Whether you like trading the majors or if comdoll trading is more your thing, I got yo back with trend continuation (or reversal) opportunities on EUR/USD and CAD/JPY.
Check these out!
EUR/USD has fallen by about 75 pips from last week’s high! The pair is now trading just under the 1.1850 mark, which is near the 1-hour chart’s 200 SMA and an ascending channel support that’s been around since August.Let’s see if EUR/USD bulls can extend the common currency’s uptrend. I’m seeing a lot of red candles right now but we gotta be ready in case consolidation candlesticks pop up near the channel support.
Last week’s highs near 1.1900 would be a good initial target for the bulls but I ain’t discounting a visit of the 1.1950 area of interest if there’s enough momentum.
But what if EUR/USD extends its downswing and breaks below the channel support? If you believe that the euro will see a short-term bearish reversal, then you can start scaling in positions after a clear downside breakout and then place stops above the broken support zones.

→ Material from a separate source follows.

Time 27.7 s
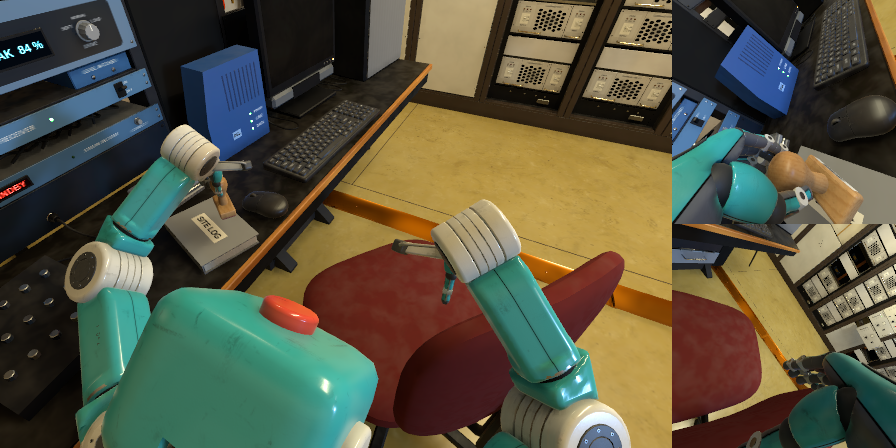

Will the trend continue to be CAD/JPY bears’ friend?As you can see, CAD/JPY is chillin’ at a descending channel resistance that hasn’t been broken since late May.
Trend warriors who think CAD/JPY will revisit August’s lows can start shorting at current levels and placing stops just above August’s highs for a good risk ratio.
If you’d rather take your cues from the bullish divergence, however, then you can wait for CAD/JPY to return to last week’s highs and then start building long positions after confirming a channel breakout.